The Supreme Court on Saturday witnessed an unprecedented hearing on the issue of providing medical aid to Punjab farmer leader Jagjit Singh Dallewal, who is on fast-unto-death for over a month at Khanauri border seeking legal guarantee of minimum support price of crops among other demands.
The hearing was conducted by a vacation bench of justices Surya Kant and Sudhanshu Dhulia, which gave time till December 31 to the Punjab government to shift Dallewal to a nearby makeshift hospital, in an attempt to save his life.
The top court, normally, during winter break does not have vacation benches to conduct urgent hearings on emergent issues and sitting of a bench on Saturday is unusual.
However, the past few years have witnessed several instances when the Supreme Court constituted special benches to hear during the weekend cases dealing with matters related to personal liberty, political crisis, pollution in the national capital and even allegation of sexual harassment against a sitting Chief Justice of India.
The top court on January 27, held a special sitting after taking cognisance of an order passed by a single-judge bench of the Calcutta High Court that termed as “illegal” a division bench order in a case of alleged irregularities in admission of MBBS students in West Bengal’s state-run medical colleges and hospitals.
A five-judge bench headed by the then Chief Justice D Y Chandrachud had stayed all proceedings pending before the Calcutta High Court and issued notice to the West Bengal government and the original petitioner in the case.
This was one of the many instances when the apex court has held a special sitting on a non-working day.
On July 1 last year, the top court constituted two separate benches, one after the other, to hear a plea by activist Teesta Setalvad seeking interim protection from arrest in a case of alleged fabrication of evidence to frame innocent people in 2002 post-Godhra riot cases.
In a special late-night hearing on a Saturday, a bench headed by Justice B R Gavai questioned the denial of time to Setalvad to appeal against the high court order, saying even an ordinary criminal is entitled to some form of interim relief.
The three-judge bench heard the matter in a special sitting after a two-judge vacation bench differed on granting Setalvad interim protection from arrest.

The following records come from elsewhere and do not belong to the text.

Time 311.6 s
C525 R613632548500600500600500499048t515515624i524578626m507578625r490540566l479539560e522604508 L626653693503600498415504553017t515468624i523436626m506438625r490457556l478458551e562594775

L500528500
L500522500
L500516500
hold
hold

In 2023, the apex court took suo motu (on its own) cognisance and stayed on a Saturday an Allahabad High Court order asking the head of the Department of Astrology, Lucknow University, to decide whether a woman, an alleged rape victim, is ‘Manglik’ or not.
In Indian astrological tradition, a marriage between a person with Manglik ‘dosha’ and another who doesn’t have such ‘dosha’ (defect or imbalance caused by planetary positions) is considered inauspicious.
A special bench of justices M R Shah (since retired) and Bela M Trivedi had assembled on October 15, 2022, a Saturday, to suspend a Bombay High Court decision to discharge ex-Delhi University professor G N Saibaba in a case linking him to banned Maoist rebels.
A bench headed by the then Chief Justice of India, N V Ramana, had assembled on November 13, 2021, also a Saturday, to direct the Centre and the Delhi government to take emergency measures, even proposing a two-day lockdown, to bring the air quality in the capital back to normal.
Apex court judges have also held sittings on Sundays.
A three-judge bench heard an urgent petition filed by the Congress, Nationalist Congress Party and Shiv Sena against the swearing-in of BJP leader Devendra Fadnavis as the Maharashtra chief minister on November 24, 2019, a Sunday.
The then chief justice of India, Ranjan Gogoi, held a special hearing on April 20, 2019 to probe a larger conspiracy behind sexual harassment allegations against himself.
The hearing of the case, titled as a matter of “great public importance touching upon the independence of the judiciary”, was held after stories were published on some news portals about sexual harassment allegations levelled by a former employee of the apex court against the CJI.
In 2020, the top court heard on a Sunday a plea by prominent journalist, the late Vinod Dua, seeking quashing of a sedition case against him.